А Файтер из тех, кто способен менять сам стандарт. Поэтому вы кажетесь непримиримыми врагами. Между тем друг без друга вам не обойтись.
Люди, покушающиеся на стандарты, кажутся тебе и твоей команде красными. Это как в космологии, Боб, — мы смотрим на убегающие галактики и видим, что линии спектра сдвигаются к красному концу. Этот эффект называется красным смещением. Так вот, все, устремленные в будущее, несут в себе красное смещение. Но в конце мы идем за ними и чаще всего по их костям.
Они первыми бьются лбом в опасность и кричат о ней, и твой долг, Боб, слышать их крики. Если бы не они, мы до сих пор бегали бы за мамонтами, размахивая палками и камнями.
Ты скажешь: теперь мы носимся друг за другом, размахивая ядерными боеголовками и лазерными пушками. Верно. Но не это определяет эпоху. На планете так или иначе кормится семь миллиардов человек, и кое-кто из них успел побывать на Луне и Марсе, а сейчас летит к спутникам Юпитера и — что, может быть, самое главное — пытается преобразовать человека и общество здесь, на Земле.
Так вот, прислушайся к людям, о которых через столько-то лет или веков скажут: если б не они, мы до сих пор носились бы друг за другом, размахивая ядерными боеголовками…
Прислушайся, Боб, потому что настоящее, в которое ты целиком погружен, никогда не состоит из одного только настоящего. Настоящее — это сжатая пружина памяти и предвидения, и упаси нас господь забыть об этом и подставиться под адский удар с того или иного конца.
Извини, Боб, по неискоренимой привычке я говорю темнее Дельфийского оракула. Но слушающий да услышит!
Уондеринг».
Президент умолк и потянулся к стакану с соком.
— По-моему, мы не можем рассчитывать на этого Уондеринга, — задумчиво произнес Сэм. — Он явно не с нами… Вот уж не подумал бы. Мне казалось, они с Файтером смертельные враги — как раз из-за этих эвроматов, или нет?

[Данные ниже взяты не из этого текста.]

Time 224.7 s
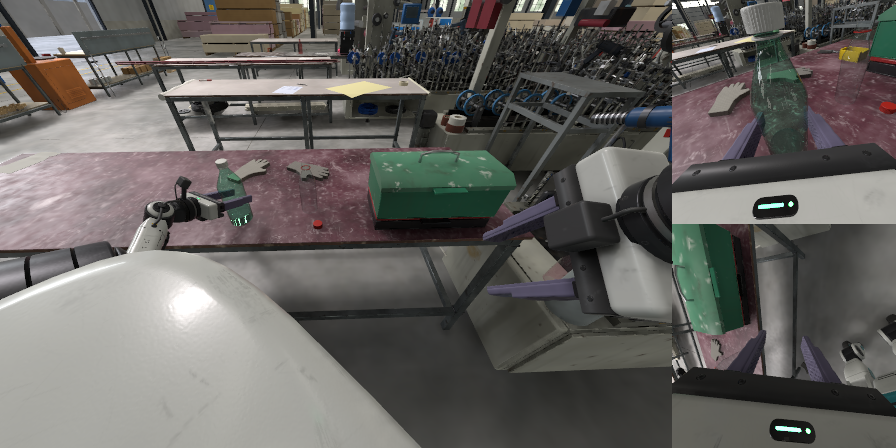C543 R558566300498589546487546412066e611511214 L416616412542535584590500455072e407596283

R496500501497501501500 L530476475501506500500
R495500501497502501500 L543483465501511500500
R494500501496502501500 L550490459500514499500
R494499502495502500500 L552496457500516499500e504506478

— Между смертельными врагами и смертельными друзьями невелика дистанция, — усмехнулся Джи-Пай. — Древний Фил может видеть в Файтере свое, так сказать, лучшее я, то, которое он сам не сумел реализовать. Такое бывает…
— Давайте разбегаться, только без всяких красных смещений, — со слабой улыбкой сказал Президент и потер переносицу. — Уондеринг считает меня вашим стандартом, а стандарту положено веровать. Так вот, я хотел бы верить в добрую волю Уондеринга.
— Смотри, Бобби, — вставая, сказал Сэм. — Я профессионал и чувствую, что этот Файтер блефует. Мои ребята могут легко проверить мою гипотезу. Впереди целая ночь, а другой у нас может не быть…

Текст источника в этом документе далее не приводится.